We can distinguish three categories of readers as recipients of brochures spread by right-wing extremist groups. The first category consists of readers already sharing right-wing extremist convictions. The claims argued for are within their so-called latitude of acceptance (social judgement theory; Sherif & Hovland, 1961). In fact, for this group it is like preaching to the converted. This group can be described as having a high value involvement. The arguments will have little effect on them. This assumption is in agreement with the view of Simpson and Yinger (1985): being prejudiced may lead to a rigid attitude. Probably, readers within the range of acceptance will interpret these texts as a confirmation or strengthening of their attitude.
The second category consists of readers with another conviction. For these readers, a claim like ‘foreigners cause many problems and therefore they should be expelled’ lies within the latitude of rejection. This group must have a high value involvement as well: they must have an aversion towards right-wing extremist texts. Most probably, they will not read the texts. If they do, they will strive to find arguments rejecting the claims (Edwards & Smith, 1996).

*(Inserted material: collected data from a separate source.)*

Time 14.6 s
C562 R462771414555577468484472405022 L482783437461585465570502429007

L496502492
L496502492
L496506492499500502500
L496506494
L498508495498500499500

For the third category of readers, the claims are within the latitude of non-commitment. Their attitude with respect to those claims is neutral. This category of readers is most promising for the authors of right-wing extremist texts: they may be persuaded to concur with the view or to join the organisation. However, a certain amount of consequence involvement is prerequisite for persuasion.
If readers process texts via the central route, they base their judgements about the claims made on the arguments given. According to the theory, they will adopt a positive attitude towards the claims if the arguments are strong. If the arguments are weak, however, they will end up with a negative attitude (Petty and Cacioppo, 1986; Eagly and Chaiken, 1993). If the theory is correct here, and if right-wing extremist organisations spread their pamphlets in order to increase the number of their members, the authors have two options. Either they should make it easy on themselves and forget about pamphleteering, or they should write texts containing good arguments, supporting their right-wing extremist views.
NOTES
[i] With thanks to Marije Mens for her valuable contribution to this study.
[ii] One question was left aside in the analysis. It is the evaluation question occurring as the last one in each list, questioning the certainty of the claim in relation to the aswers to previous evaluation questions.
[iii] Spelling mistakes in the examples were copied.